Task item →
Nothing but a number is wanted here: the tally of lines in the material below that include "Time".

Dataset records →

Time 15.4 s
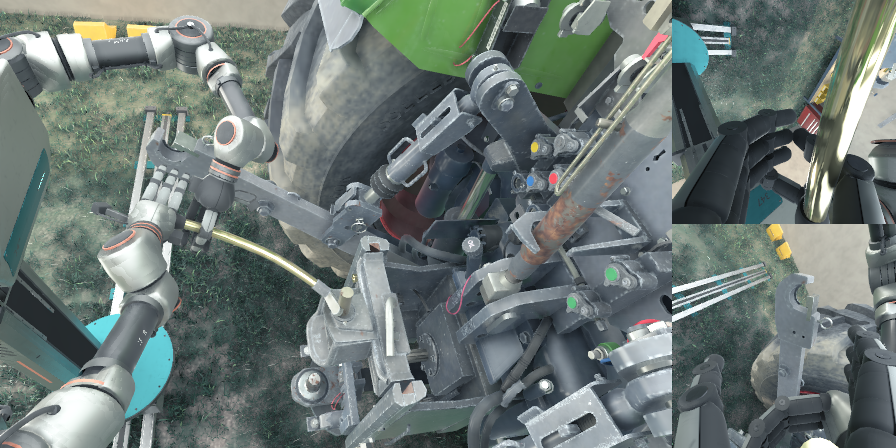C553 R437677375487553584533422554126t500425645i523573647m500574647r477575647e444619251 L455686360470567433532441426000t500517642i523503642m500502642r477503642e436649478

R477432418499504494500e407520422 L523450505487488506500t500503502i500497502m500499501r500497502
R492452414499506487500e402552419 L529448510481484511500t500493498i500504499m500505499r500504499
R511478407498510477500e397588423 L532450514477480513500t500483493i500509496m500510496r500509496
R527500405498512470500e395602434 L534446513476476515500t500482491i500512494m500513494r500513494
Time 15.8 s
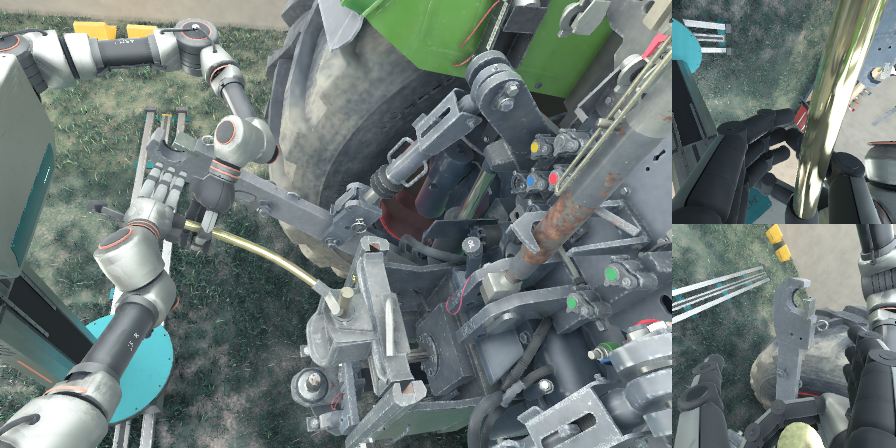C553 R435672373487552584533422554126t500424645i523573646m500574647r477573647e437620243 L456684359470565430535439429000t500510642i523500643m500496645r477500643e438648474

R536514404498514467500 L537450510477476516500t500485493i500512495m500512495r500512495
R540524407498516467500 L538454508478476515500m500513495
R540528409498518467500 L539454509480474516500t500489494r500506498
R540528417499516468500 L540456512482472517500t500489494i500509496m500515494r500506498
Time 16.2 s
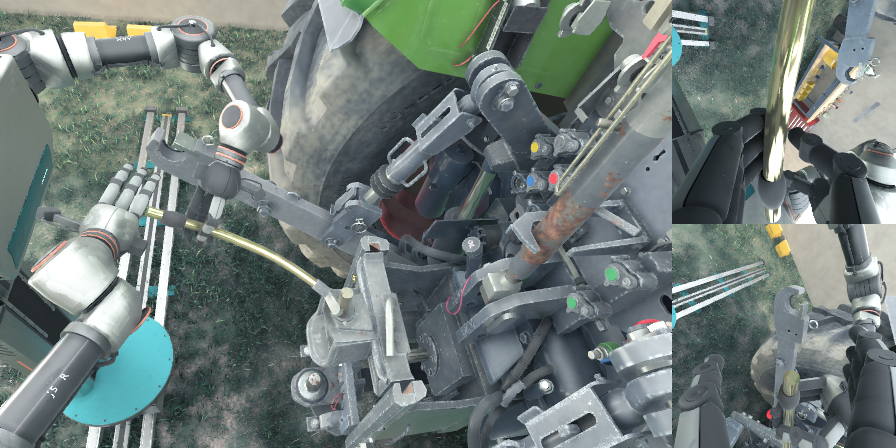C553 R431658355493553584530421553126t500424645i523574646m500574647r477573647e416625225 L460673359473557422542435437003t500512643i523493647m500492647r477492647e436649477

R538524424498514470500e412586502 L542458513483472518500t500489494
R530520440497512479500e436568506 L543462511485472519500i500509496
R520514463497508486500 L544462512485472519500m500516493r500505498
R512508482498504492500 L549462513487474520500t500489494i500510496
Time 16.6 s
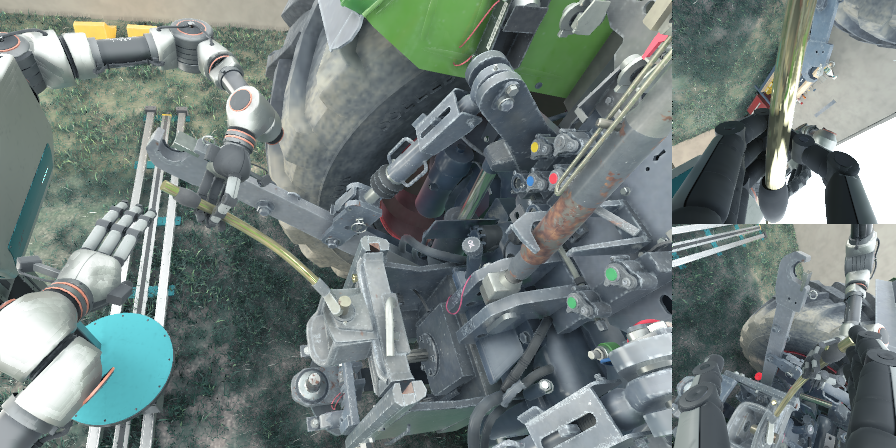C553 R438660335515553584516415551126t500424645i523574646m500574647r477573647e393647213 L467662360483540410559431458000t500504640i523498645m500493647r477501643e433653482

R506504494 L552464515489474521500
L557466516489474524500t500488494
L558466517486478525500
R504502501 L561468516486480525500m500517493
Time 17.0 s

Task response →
5